Consequently, there are not few cases where intended therapeutic
effects may not be attained. Accordingly, it can be said that an
oral pharmaceutical preparation having superior abilities of
delivering a drug to colon is still desired.
SUMMARY OF THE INVENTION
[0011] The present inventors have now found a novel oral
pharmaceutical preparation having an excellent capability of
delivering a drug to colon. The present invention is based on this
finding. Accordingly, an object of the present invention is to
provide a novel oral pharmaceutical preparation having an excellent
capability of delivering a drug to colon.
[0012] The oral pharmaceutical preparation for delivering the drug
to colon according to the present invention comprises:
[0013] a core comprising at least a pharmaceutically acceptable
vehicle;
[0014] an inner layer covering the core and comprising the
drug;
[0015] an intermediate layer covering the inner layer and
comprising a cationic polymer soluble or swellable at a pH of not
more than 6.6; and [0016] an outer layer covering the intermediate
layer and comprising anionic polymer soluble at a pH of not less
than 7.0.
[0017] The oral pharmaceutical preparation according to the present
invention can respond to slight pH changes in the gastrointestinal
tract to precisely release the drug in the large intestine.

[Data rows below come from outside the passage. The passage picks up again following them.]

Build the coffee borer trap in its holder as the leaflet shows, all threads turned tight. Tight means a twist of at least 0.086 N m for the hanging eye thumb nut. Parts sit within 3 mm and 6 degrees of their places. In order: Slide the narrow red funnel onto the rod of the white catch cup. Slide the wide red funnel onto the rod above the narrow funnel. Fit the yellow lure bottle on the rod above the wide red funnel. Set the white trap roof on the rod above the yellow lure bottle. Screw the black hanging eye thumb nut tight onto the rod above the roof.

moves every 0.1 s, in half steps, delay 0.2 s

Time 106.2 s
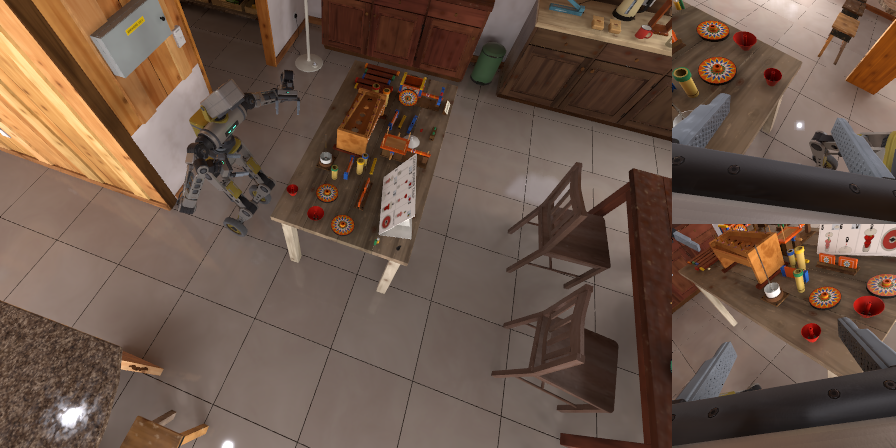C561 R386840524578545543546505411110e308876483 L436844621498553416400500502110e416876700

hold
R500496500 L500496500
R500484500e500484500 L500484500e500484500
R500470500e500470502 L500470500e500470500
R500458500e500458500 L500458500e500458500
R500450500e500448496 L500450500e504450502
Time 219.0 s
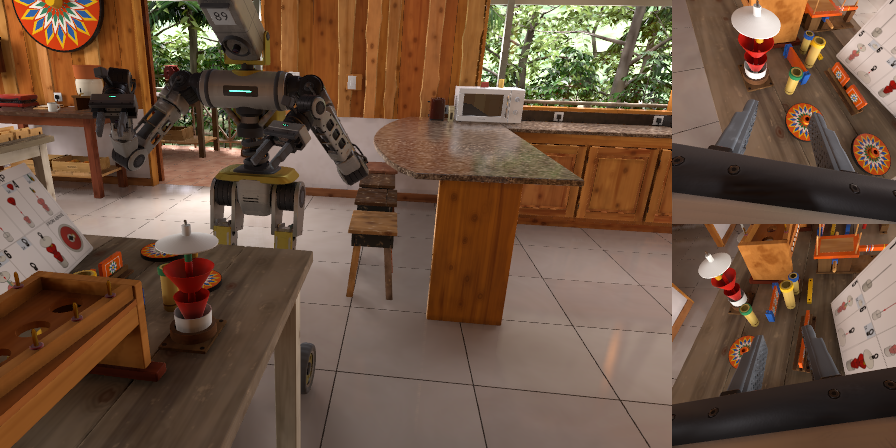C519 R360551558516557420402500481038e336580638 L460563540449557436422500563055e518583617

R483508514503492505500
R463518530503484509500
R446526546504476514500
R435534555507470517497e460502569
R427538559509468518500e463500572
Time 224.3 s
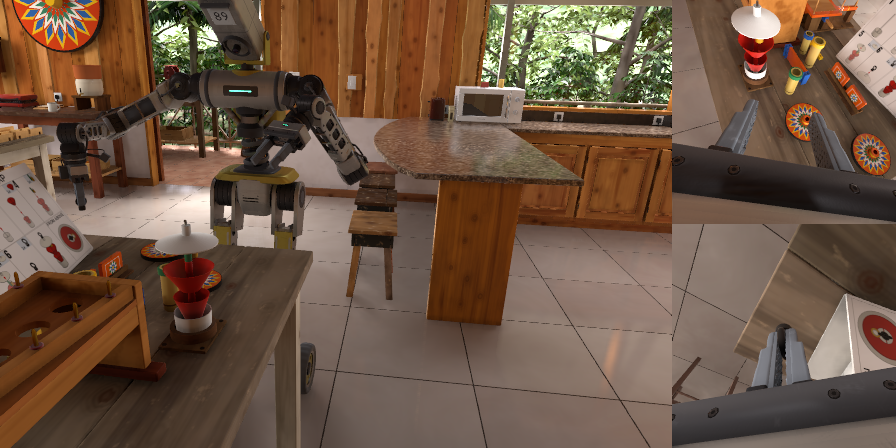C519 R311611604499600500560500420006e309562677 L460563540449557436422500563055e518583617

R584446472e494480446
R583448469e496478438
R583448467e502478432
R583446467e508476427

Accordingly, the oral pharmaceutical preparation according to the
present invention can be advantageously used in that variation of a
drug concentration in a targeted site in colon is suppressed and a
sufficient therapeutic effect is attained.
BRIEF DESCRIPTION OF THE DRAWINGS
[0018] FIG. 1 is a cross-sectional view showing a mode of the oral
pharmaceutical preparation according to the present invention.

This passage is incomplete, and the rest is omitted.